File formats

Vermouth has two main types of data files:

  • Force fields describe blocks, links and modifications to generate topologies.

  • Mappings describe the transformations required for going from one description (force field) to another or vice versa.

The two types of data are contained in data/force_fields and data/mappings, respectively. The force_fields directory has a subdirectory for each force field that is available in vermouth and martinize2. The mappings directory has no mandatory organization; any mapping applies to two force fields, which are specified in the mapping file. For convenience, the mappings may be organized in subfolders. In particular, mappings from and to the canonical description, which is based on the charmm36 force field, are typically placed in a subdirectory with the name of the other force field (e.g., martini30).

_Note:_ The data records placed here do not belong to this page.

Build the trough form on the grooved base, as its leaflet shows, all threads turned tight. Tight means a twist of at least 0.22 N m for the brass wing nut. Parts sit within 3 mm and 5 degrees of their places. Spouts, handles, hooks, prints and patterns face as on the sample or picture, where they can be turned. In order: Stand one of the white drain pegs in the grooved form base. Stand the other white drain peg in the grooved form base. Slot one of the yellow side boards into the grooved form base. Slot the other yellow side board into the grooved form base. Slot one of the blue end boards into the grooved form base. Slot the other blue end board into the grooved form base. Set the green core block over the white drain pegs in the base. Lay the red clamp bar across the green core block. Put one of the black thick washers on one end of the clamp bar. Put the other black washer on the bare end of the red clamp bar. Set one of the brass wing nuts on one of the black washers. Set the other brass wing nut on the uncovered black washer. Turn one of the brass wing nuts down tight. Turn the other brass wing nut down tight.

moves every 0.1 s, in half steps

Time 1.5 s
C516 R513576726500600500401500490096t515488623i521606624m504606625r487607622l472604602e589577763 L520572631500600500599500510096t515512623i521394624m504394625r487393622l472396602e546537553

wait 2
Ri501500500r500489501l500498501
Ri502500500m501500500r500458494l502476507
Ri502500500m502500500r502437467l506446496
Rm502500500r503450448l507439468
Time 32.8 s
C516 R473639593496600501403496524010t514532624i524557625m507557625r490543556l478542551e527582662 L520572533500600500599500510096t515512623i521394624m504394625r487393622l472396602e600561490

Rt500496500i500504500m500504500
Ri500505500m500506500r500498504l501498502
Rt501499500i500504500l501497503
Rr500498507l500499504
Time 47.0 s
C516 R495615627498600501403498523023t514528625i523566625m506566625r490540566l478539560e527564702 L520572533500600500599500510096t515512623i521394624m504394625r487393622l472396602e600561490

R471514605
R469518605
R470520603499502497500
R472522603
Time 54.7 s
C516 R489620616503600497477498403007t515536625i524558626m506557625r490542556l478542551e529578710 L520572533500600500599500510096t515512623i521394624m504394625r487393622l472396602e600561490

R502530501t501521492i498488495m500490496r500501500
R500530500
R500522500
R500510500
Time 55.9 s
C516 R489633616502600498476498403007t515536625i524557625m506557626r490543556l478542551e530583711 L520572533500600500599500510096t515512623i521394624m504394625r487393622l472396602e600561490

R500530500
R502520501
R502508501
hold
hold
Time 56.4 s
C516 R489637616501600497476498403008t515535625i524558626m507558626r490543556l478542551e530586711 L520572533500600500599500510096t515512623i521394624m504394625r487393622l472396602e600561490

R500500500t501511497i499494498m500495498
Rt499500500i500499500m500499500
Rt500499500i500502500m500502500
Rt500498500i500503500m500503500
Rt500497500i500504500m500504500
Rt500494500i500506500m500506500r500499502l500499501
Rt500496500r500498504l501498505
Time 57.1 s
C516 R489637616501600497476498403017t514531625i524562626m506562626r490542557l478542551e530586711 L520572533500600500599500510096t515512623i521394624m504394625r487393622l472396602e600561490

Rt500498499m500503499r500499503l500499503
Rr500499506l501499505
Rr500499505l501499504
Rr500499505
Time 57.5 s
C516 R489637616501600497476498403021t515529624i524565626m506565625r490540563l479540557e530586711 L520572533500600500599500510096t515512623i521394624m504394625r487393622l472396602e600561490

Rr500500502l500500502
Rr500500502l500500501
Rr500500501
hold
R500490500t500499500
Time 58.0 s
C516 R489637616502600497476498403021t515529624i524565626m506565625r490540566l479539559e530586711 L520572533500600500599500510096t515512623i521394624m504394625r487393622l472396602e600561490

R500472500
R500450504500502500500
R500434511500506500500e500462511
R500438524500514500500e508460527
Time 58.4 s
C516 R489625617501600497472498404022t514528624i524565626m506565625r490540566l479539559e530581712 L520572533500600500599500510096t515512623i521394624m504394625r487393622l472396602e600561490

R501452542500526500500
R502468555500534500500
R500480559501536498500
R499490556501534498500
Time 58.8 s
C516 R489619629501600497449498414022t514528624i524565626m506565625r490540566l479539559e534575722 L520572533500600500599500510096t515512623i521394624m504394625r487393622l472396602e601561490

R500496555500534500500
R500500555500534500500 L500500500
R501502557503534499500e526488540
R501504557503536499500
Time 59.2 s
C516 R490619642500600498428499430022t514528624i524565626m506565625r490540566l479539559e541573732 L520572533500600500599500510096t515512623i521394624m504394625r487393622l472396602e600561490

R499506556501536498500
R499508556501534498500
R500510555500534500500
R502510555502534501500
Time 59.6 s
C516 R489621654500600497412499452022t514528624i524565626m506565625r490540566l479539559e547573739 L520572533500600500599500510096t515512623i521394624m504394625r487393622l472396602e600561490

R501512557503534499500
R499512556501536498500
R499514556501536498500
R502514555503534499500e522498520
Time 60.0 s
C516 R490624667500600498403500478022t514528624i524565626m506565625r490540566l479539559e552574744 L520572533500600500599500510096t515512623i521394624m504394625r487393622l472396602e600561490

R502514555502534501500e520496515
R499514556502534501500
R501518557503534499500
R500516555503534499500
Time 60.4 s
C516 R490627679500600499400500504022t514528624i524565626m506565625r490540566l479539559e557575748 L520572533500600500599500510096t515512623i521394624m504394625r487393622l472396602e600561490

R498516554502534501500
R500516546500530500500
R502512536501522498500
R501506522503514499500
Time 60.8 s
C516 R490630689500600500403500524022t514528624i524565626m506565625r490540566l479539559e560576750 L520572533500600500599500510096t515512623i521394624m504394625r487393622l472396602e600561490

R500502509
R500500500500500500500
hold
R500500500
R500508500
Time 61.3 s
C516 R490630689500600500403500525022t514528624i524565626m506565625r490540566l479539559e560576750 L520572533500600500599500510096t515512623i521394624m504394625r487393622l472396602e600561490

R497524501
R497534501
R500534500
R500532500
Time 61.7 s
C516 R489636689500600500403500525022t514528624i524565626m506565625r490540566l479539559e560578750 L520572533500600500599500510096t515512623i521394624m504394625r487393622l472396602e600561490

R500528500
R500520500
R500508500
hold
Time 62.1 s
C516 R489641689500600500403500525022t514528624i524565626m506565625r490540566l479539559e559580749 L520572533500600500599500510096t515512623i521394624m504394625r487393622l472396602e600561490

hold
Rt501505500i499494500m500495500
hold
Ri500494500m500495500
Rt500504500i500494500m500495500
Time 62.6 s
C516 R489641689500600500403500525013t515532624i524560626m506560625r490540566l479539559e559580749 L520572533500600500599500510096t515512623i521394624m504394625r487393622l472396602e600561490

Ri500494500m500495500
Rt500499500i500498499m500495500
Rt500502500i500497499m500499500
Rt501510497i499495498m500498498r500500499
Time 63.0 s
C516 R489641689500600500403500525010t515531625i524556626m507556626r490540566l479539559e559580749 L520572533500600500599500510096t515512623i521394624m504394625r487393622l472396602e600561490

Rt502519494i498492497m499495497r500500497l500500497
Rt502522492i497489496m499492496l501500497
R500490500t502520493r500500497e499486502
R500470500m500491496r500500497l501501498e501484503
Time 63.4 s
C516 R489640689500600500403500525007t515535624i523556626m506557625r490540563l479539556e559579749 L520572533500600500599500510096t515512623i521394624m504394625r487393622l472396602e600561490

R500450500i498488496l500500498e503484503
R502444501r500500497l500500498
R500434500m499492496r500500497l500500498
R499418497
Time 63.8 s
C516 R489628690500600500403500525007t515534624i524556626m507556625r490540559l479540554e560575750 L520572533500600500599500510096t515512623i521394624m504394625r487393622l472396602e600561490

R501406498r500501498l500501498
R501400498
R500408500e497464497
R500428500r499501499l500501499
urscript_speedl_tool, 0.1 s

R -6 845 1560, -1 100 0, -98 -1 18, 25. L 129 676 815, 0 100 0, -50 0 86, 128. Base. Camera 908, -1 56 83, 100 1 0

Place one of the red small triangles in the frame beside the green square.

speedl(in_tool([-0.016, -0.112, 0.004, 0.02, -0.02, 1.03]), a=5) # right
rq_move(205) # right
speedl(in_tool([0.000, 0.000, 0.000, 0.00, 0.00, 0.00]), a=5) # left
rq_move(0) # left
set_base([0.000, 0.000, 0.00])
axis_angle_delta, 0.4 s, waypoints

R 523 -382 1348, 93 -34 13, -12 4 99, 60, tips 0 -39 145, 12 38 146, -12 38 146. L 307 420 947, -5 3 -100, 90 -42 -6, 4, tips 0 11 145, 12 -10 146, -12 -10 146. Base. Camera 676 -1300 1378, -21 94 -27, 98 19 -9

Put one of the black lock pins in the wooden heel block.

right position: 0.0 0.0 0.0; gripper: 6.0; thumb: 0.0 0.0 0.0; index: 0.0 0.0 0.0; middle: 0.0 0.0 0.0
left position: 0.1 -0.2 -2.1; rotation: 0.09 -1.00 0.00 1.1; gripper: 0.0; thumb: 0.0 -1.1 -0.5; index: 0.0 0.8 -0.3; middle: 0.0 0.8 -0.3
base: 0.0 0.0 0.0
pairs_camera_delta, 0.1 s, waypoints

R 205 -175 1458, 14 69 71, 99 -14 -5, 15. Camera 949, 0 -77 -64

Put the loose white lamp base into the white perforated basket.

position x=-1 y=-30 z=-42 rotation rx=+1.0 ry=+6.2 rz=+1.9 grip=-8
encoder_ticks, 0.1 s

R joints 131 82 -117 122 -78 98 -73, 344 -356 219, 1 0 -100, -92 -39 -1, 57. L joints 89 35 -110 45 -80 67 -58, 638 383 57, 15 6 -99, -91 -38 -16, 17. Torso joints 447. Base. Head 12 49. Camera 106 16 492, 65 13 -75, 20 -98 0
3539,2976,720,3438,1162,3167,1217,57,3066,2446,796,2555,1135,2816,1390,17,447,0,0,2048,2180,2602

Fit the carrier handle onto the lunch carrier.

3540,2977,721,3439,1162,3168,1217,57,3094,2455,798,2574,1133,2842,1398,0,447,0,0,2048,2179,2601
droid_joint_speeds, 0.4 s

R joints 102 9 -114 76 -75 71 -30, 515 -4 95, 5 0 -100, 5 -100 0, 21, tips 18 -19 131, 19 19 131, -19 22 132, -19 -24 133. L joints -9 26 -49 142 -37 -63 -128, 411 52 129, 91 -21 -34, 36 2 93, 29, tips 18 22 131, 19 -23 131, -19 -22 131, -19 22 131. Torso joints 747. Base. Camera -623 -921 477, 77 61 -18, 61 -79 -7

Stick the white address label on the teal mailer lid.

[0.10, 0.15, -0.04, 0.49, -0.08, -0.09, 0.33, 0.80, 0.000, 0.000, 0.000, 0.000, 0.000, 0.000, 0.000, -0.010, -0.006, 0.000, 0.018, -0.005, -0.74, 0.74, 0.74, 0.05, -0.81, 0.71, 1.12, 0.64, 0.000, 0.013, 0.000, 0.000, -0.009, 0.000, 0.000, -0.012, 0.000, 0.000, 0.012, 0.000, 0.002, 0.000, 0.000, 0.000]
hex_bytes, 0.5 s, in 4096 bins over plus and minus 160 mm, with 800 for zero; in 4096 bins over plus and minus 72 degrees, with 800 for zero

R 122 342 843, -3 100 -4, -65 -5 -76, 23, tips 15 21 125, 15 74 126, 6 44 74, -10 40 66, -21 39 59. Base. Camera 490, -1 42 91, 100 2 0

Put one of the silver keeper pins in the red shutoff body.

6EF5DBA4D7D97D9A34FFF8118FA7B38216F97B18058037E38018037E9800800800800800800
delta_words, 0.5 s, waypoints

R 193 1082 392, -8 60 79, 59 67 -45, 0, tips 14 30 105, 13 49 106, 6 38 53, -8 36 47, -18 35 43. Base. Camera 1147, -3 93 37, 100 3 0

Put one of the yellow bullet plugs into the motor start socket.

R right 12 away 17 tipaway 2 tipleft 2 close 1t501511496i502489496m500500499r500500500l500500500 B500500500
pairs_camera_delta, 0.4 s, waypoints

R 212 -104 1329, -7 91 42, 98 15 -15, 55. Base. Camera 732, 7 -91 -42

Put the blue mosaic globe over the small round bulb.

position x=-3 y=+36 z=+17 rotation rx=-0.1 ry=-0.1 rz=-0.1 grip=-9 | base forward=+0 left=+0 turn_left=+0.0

Data structures and file formats

Please note that the file formats described here may undergo changes in the future. Features that are in the code, but are not described here should not be considered stable and will likely be deprecated in the future.

For its description of the force fields, topologies and mappings, Vermouth uses a file format based on the one used by Gromacs, consisting of named sections and subsections referred to as directives, each indicated with tag between square brackets. Directives are divided into top-level and sub-level sections.

Force field file (.ff)

The top-level directives for the force field and the topologies are macros, variables, citations, moleculetypes, links, and modifications.

Allowed major directives

The format recognizes the following directives:

  • [ macros ]
    • optional

    • The macros section has no further subsections and lists substitution patterns to be applied throughout the file being read.

    • Macro values are substituted using the name with a preceding $. This is similar to the use of variables in shell scripting and makes it easy to write generalizations and to use and change default values.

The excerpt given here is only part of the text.